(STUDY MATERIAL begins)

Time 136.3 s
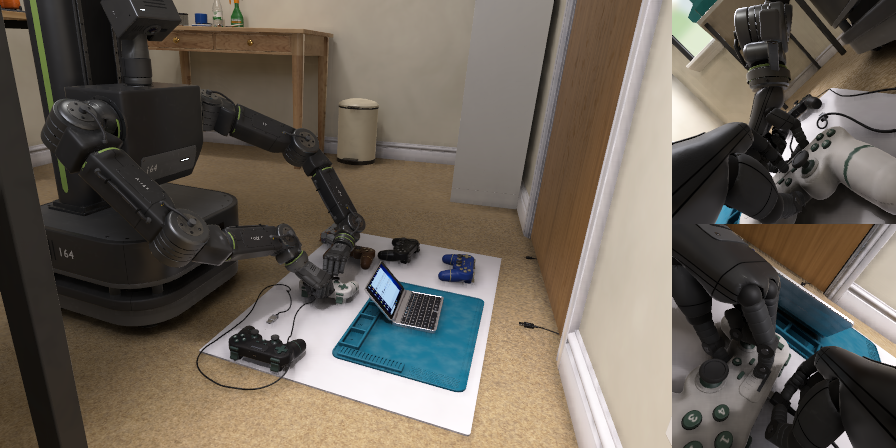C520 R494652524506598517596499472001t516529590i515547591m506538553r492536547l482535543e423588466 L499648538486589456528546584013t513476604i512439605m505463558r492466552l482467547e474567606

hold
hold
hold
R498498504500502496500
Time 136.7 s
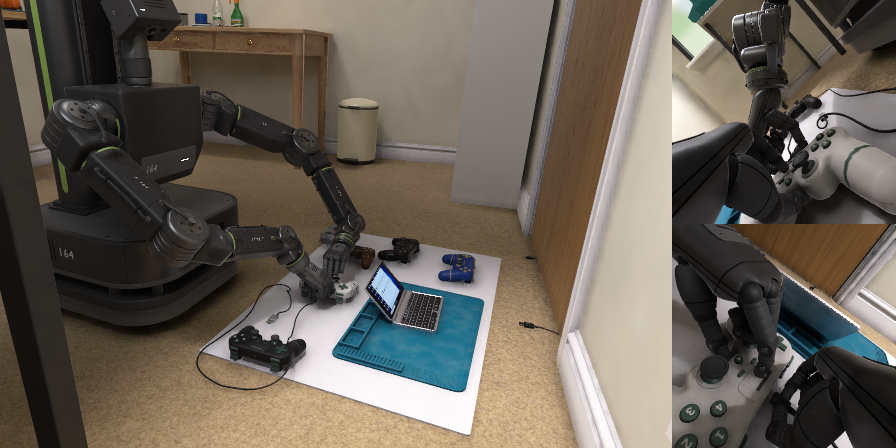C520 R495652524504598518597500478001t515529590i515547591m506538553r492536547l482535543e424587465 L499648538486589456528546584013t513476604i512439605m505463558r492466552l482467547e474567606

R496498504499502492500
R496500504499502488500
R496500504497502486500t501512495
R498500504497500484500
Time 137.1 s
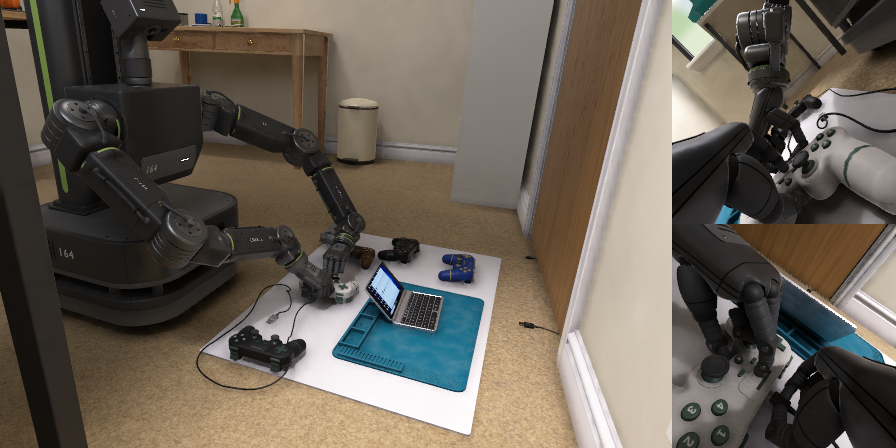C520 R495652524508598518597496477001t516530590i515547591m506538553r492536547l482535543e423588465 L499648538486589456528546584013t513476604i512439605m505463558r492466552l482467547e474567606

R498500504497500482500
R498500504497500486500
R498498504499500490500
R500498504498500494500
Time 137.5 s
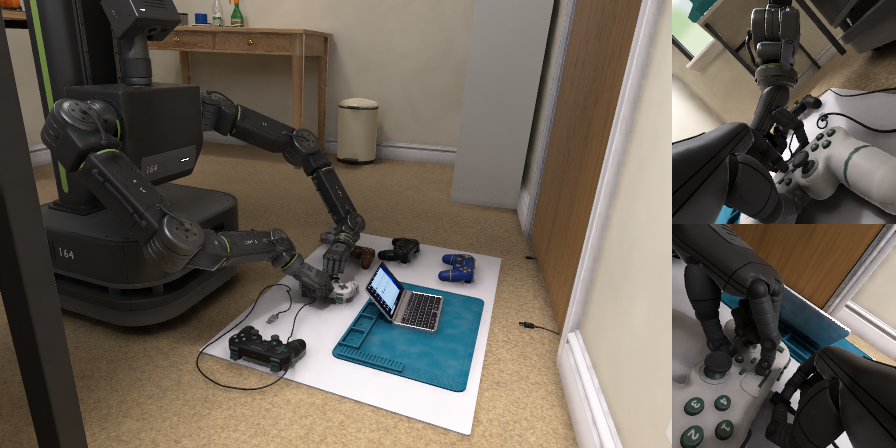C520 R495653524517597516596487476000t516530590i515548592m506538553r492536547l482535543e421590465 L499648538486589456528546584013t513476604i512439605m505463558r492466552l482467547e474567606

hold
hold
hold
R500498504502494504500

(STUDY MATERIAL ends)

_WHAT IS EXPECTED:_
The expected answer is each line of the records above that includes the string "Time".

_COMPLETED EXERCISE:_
Time 136.3 s
Time 136.7 s
Time 137.1 s
Time 137.5 s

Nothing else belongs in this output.